I agree with his critiques, but I also want to think more about 4a: Is there more to a complete solution than simply “means are pulled up by unusually high incomes, and medians aren’t?”

About roughlynormal

I have been a math/statistics teacher for 25 years. I currently teach at an independent school in southern California. I also coach teaching fellows for Math for America - Los Angeles chapter. I love my career, my colleagues, and my friends & family.

View all posts by roughlynormal →

This entry was posted in Uncategorized and tagged AP Statistics Free response questions. Bookmark the permalink.

25 Responses to 2014 FR questions, AP Statsitics Exam. MY REVISED first attempt at solutions.

Corey Andreasen says:

May 11, 2014 at 8:25 pm

I think you misread #3c. The question asks for the probability that none of the 3 days is a T, W, or H. That means all 3 are M or F. So I got (2/5)^3.

In #4a, I’m think the median varies more than the mean does in general. Maybe not for skewed distributions. But I suspect the key here is that the median is resistant to outliers (or skewness), which you address later.

Typo in #4b. “. I would choose method 1 over method 2 over method 1”

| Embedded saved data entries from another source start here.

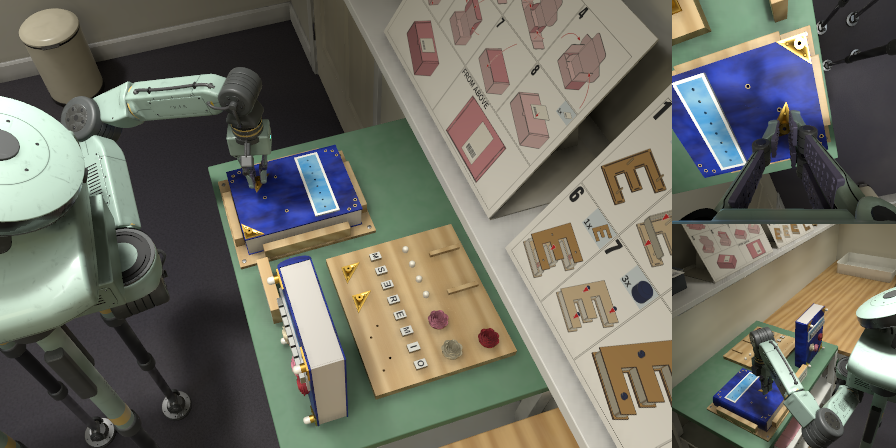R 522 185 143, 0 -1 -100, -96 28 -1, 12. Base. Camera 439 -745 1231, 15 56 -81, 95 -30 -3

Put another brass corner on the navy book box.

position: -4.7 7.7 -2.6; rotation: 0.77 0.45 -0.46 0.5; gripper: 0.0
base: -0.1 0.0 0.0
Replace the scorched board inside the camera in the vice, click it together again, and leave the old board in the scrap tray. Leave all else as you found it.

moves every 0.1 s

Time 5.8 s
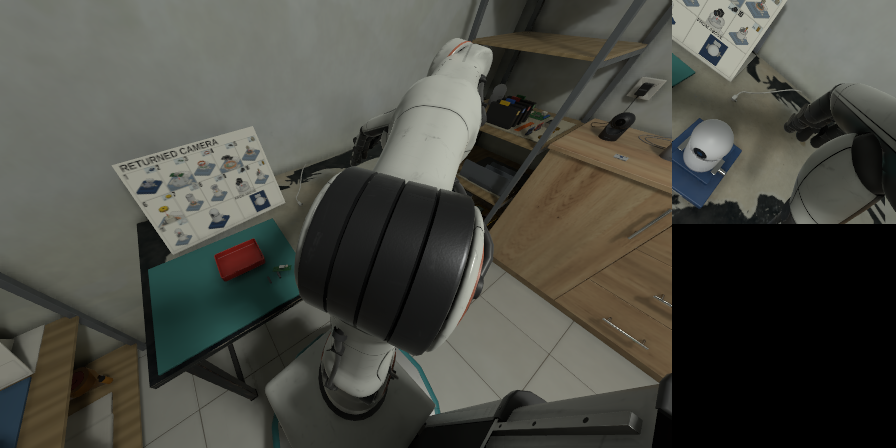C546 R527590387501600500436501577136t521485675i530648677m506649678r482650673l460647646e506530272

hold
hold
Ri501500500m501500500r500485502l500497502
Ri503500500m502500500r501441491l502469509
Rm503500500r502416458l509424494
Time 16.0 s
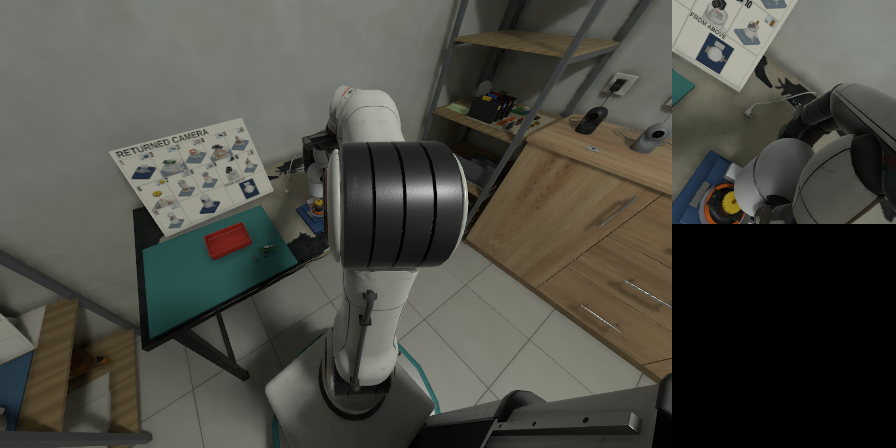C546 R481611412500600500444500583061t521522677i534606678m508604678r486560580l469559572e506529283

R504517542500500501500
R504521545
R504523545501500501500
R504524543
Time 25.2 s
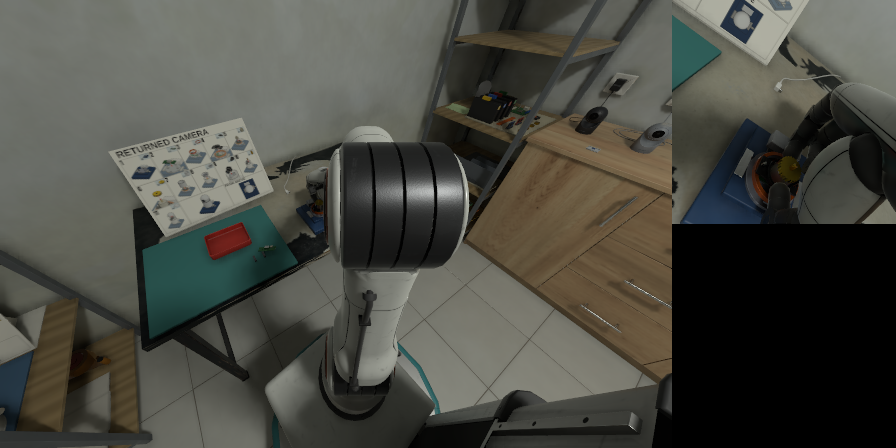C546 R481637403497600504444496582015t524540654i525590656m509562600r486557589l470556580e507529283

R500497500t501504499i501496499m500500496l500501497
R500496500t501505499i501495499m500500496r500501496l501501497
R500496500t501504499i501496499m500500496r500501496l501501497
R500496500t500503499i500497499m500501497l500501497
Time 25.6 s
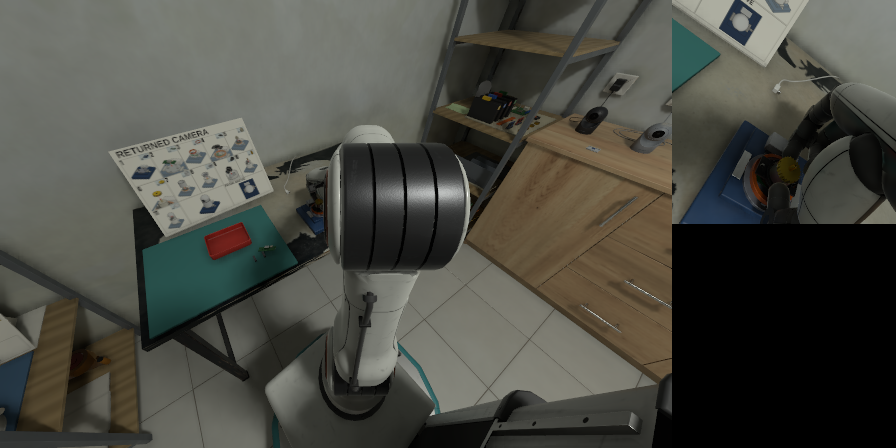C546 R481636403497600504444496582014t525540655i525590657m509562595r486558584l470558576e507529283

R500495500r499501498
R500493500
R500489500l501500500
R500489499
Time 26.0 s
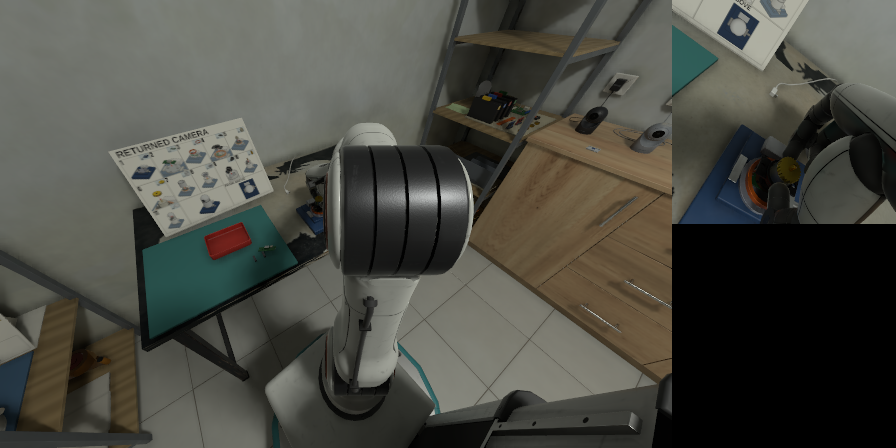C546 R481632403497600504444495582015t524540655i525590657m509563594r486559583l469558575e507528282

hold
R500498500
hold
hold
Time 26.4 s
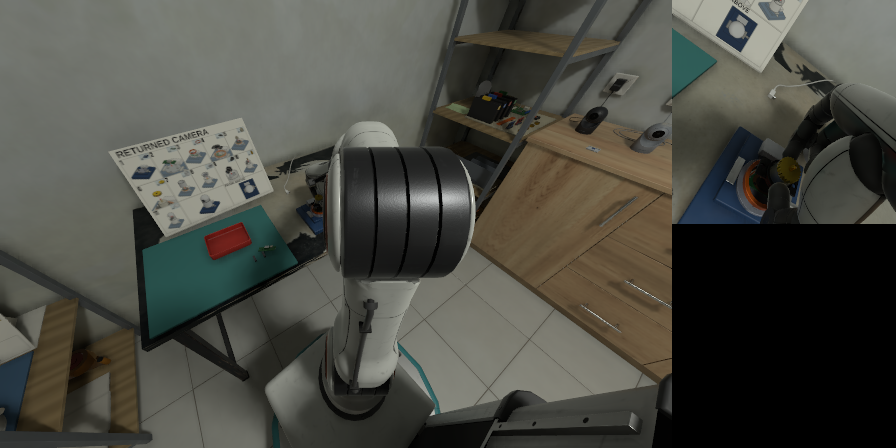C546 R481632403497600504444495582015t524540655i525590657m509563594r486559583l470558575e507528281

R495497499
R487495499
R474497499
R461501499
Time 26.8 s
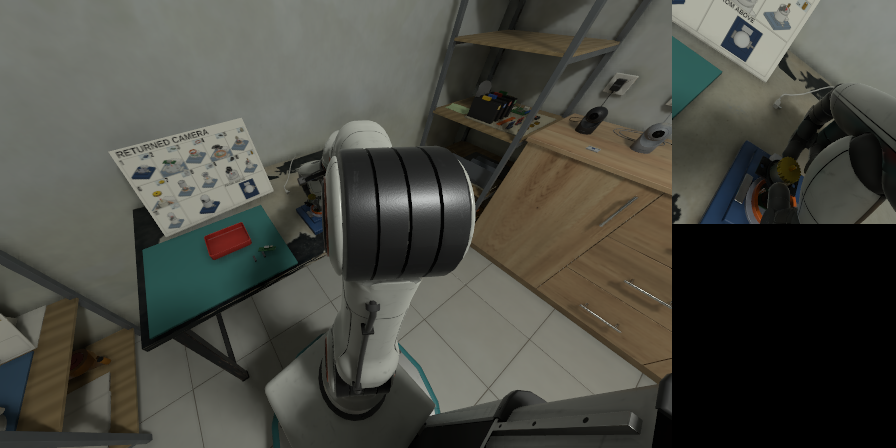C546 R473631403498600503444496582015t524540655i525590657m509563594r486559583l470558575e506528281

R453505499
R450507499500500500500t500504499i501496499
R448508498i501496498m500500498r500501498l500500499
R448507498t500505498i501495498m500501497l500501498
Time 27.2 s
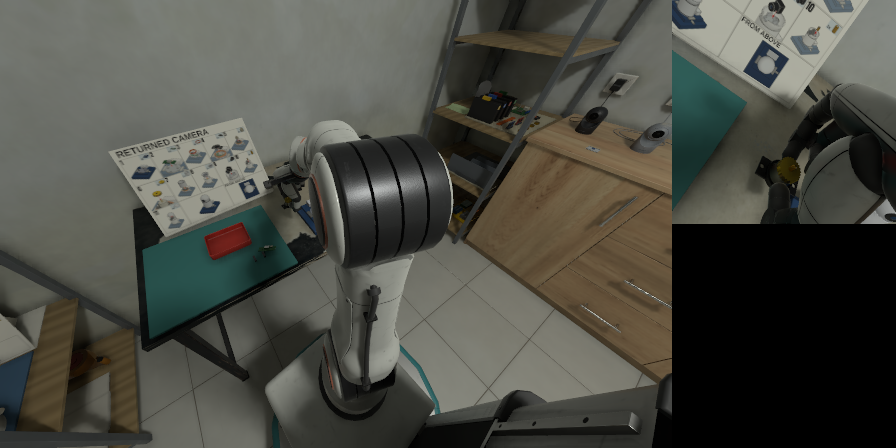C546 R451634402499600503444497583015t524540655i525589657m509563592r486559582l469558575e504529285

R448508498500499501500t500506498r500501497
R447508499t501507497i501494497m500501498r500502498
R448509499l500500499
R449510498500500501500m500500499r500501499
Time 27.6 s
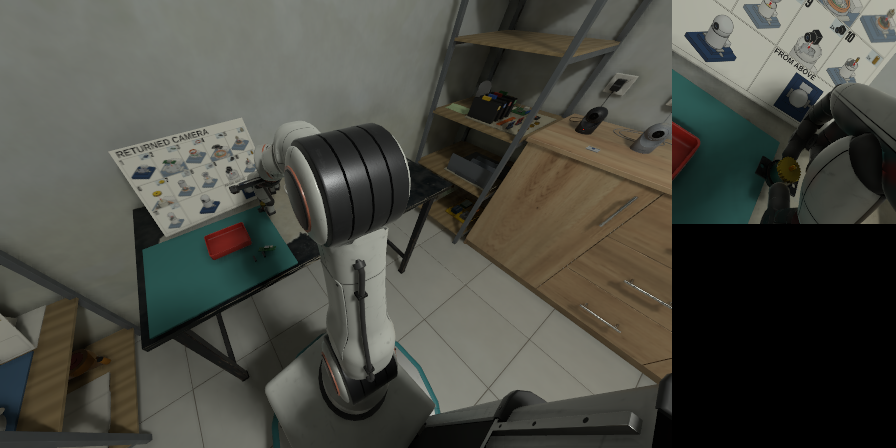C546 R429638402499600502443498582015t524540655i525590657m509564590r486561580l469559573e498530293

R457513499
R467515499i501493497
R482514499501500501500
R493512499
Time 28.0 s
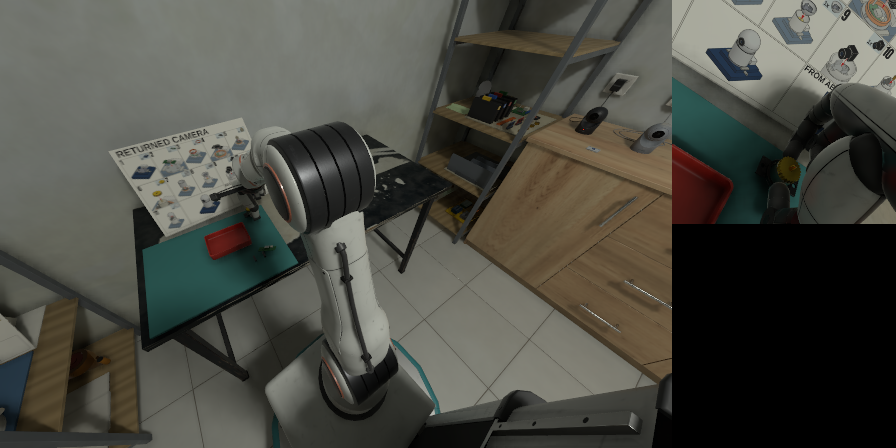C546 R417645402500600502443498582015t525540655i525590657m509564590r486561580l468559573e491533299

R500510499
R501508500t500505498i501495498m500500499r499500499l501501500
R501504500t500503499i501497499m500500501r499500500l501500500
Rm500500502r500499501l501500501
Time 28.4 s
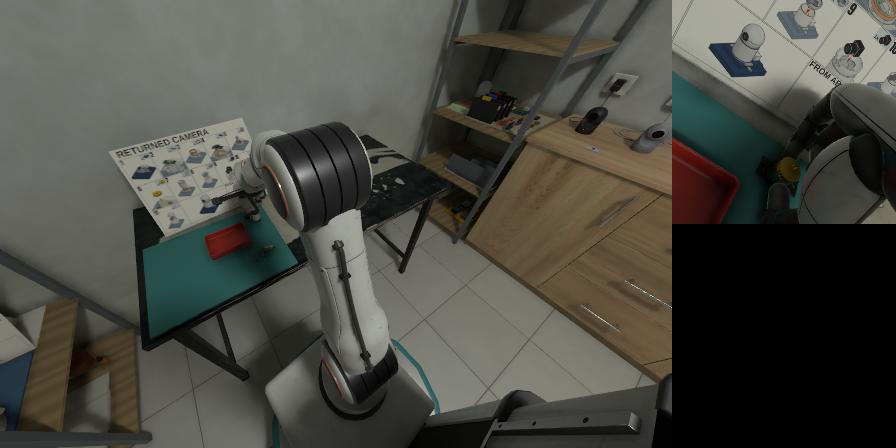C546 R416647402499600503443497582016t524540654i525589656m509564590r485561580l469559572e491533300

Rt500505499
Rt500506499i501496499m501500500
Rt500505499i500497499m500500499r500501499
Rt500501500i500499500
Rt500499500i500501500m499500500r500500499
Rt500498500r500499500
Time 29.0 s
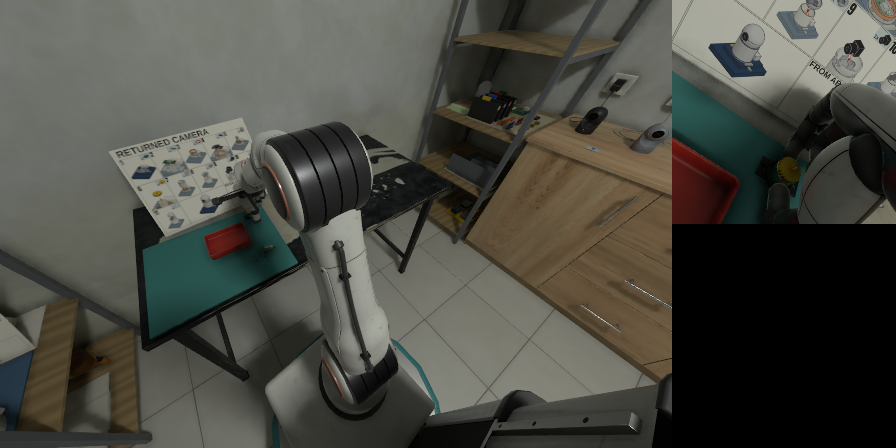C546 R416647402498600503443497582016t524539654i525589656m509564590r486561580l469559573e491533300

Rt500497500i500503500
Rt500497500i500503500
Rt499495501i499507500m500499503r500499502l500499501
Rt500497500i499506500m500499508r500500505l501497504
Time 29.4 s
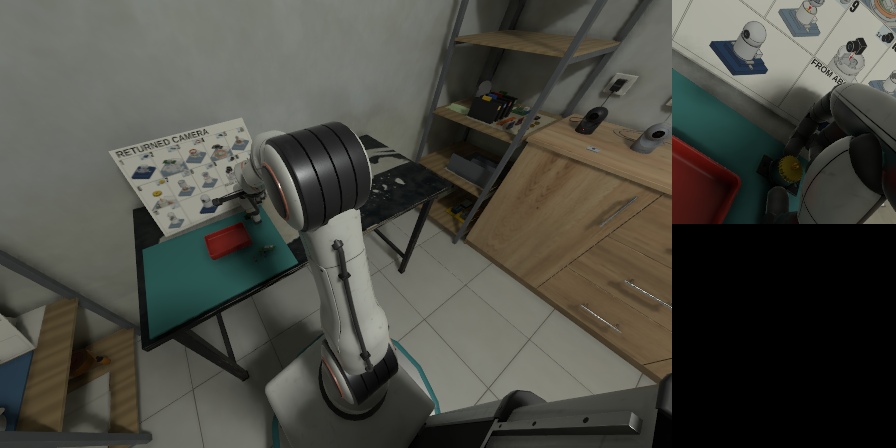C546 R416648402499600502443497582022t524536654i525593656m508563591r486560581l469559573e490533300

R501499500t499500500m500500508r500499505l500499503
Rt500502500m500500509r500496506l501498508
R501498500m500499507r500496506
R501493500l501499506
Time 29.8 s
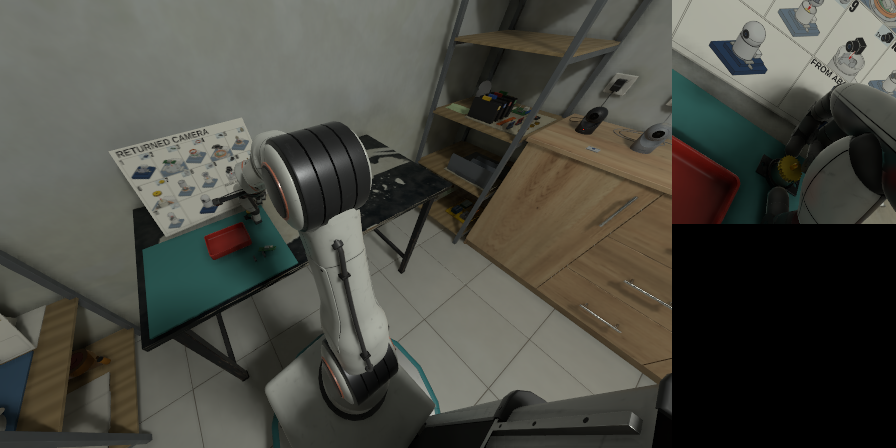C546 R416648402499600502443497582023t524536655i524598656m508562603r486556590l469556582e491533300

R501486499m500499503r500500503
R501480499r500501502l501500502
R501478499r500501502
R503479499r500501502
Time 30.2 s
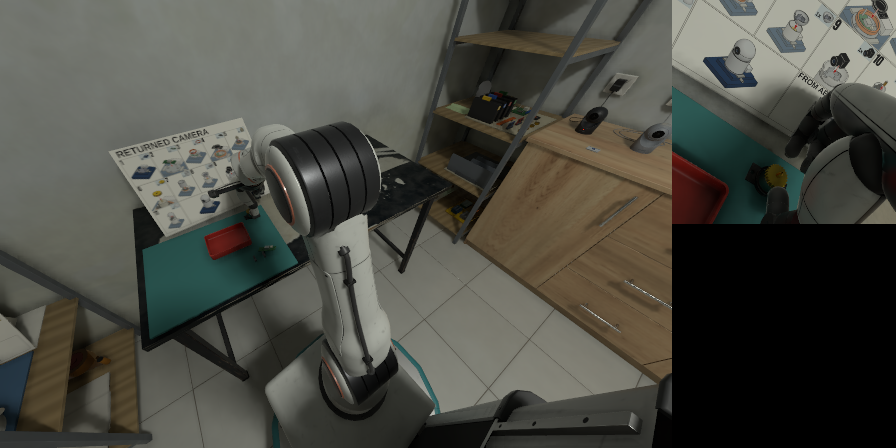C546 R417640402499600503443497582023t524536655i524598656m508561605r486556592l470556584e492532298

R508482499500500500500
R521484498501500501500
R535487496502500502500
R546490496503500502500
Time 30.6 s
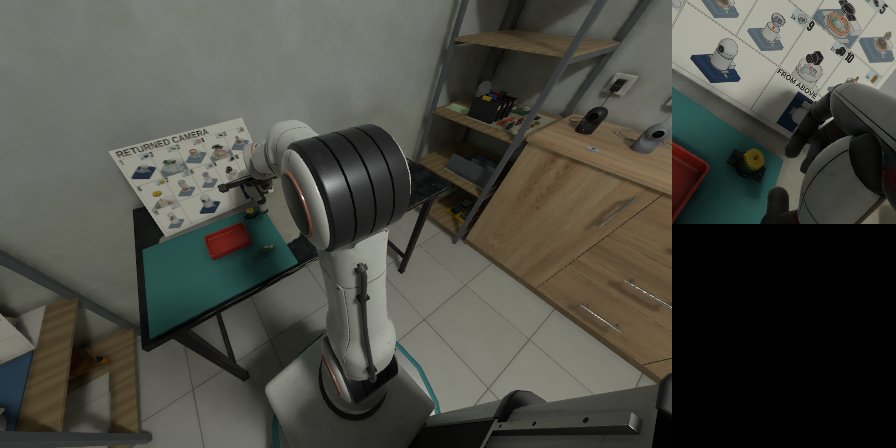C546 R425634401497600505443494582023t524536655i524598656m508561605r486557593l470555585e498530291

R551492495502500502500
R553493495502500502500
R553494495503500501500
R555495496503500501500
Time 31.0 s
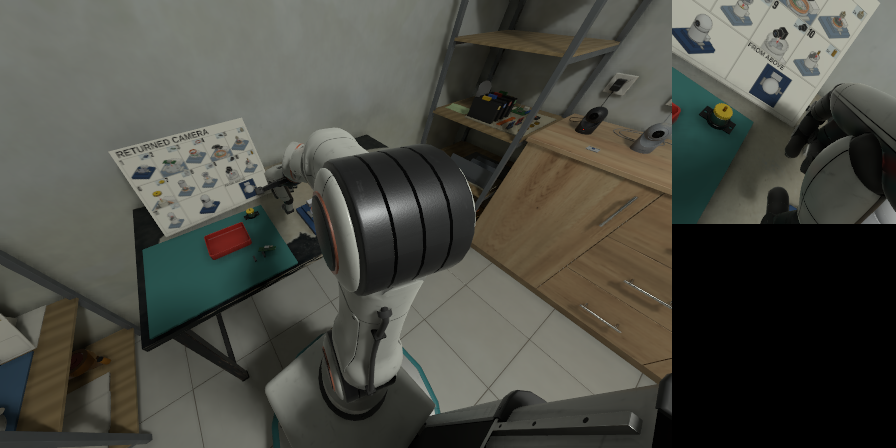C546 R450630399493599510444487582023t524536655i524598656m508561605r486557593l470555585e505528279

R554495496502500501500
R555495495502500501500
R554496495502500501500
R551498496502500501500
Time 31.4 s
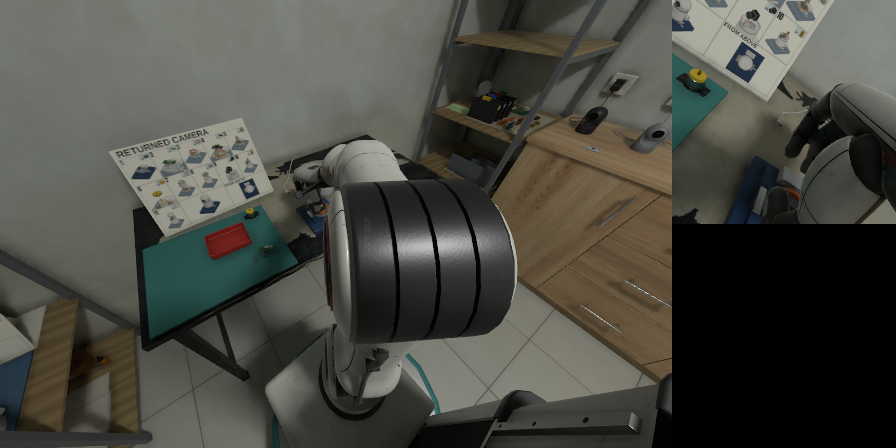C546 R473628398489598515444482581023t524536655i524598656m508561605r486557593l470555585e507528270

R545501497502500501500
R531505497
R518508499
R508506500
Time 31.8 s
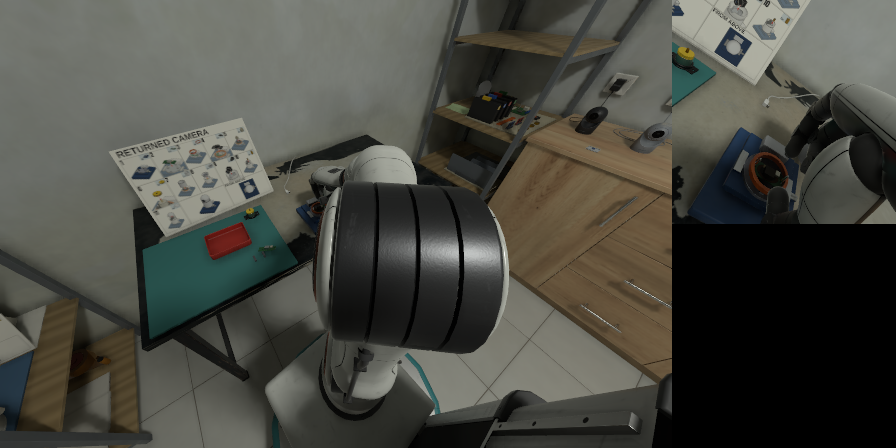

But it looks like we agree on almost everything. (I had made an embarrassing calculation error that Jared’s solution helped me catch.)

Reply
- roughlynormal says:
  
  May 11, 2014 at 8:30 pm
  
  Thanks Corey: 100% agree that I misread
  
  Regarding 4a: Help me be convinced that the median would vary more: I wonder how you answer the prompt about a statistical advantage without going into variability of each statistic.
  
  Reply
  - Corey Andreasen says:
    
    May 11, 2014 at 8:34 pm
    
    I can’t explain why, but I can tell you that every time I do the German Tanks problem, the distribution of median*2 is always way more spread out than mean*2. I don’t know if that’s true for different shaped distributions. I think the statistical advantage is simply resistance to outliers and skewness.
    
    Reply
    - roughlynormal says:
      
      May 11, 2014 at 8:53 pm
      
      Hmm. Yes, I think I am agreeing with you: I just ran a simulation on Fathom where I tested out sampling distributions of a mean and and a median for a skewed population – the mean was less variable.
      
      Reply
    - roughlynormal says:
      
      May 11, 2014 at 9:01 pm
      
      It does beg the question, however:
      How is this a statistical advantage, if variability in the statistic is not reduced?
      
      I’m not 100% sure what could be classified as a “statistical” advantage.
      
      Reply
      - Corey Andreasen says:
        
        May 11, 2014 at 9:04 pm
        
        I think what they’re looking for is that the median is resistant to outliers. I don’t think it’s about the sampling distribution.
        
        Reply
Terri Daubert says:

May 11, 2014 at 8:28 pm

Doesn’t 3c actually ask for not Tuesday Wednesday Thursday rather than not Monday or Friday? So 2/5 cubed rather than 3/5?

Reply
- roughlynormal says:
  
  May 11, 2014 at 8:30 pm
  
  Agreed! Thank you!
  
  Reply
Dori Peterson says:

May 11, 2014 at 9:03 pm

On problem 6, I looked at the two graphs from the perspective of the LINER conditions for linreg t test and concluded that the variability was more equally distributed in graph III and that graph II tends towards systematic change which leads me to believe that #2 includes some form of bias that would preclude making good predictions. I confess that linear regression is my weak point so I may be misinterpreting these ….

Reply
- roughlynormal says:
  
  May 11, 2014 at 9:11 pm
  
  Hi Dori: Thanks for reading!
  
  I think this problem asks the students to something different than inference for regression we see in the course outline. There’s no evidence of needing to check conditions for inference.
  
  Notice the labeling of each axis: The residuals are from the original regression model, not new regression models with the new variables. So comparing residuals from the old model vs engine size shows a pattern. That tells me that the unexplained variability in fuel consumption is correlated with engine size. So adding engine size to our model can improve our predictions.
  
  Reply
Wolowitz says:

May 12, 2014 at 2:29 am

Is it just me or did the Free Response questions differ from test to test? I suppose I did not receive these questions during my AP Statistics Exam last Friday

Reply
- roughlynormal says:
  
  May 13, 2015 at 9:35 am
  
  I’m not sure what you mean; The AP Statistics Test will be administered later today for 2015. Every year, there are multiple versions of every AP test. My responses are for the “operational” exam, which is the version taken by the most students.
  
  Reply
Pat Humphrey says:

May 12, 2014 at 2:32 am

I won’t address comments already made. Nice attempt. I did notice that in 6, you consistently referred to engine sizes as short or long (instead of small and large) – volume doesn’t have linear units. Also, wheel base would be correlated with overall length. A possible reason why that variable doesn’t add anything here.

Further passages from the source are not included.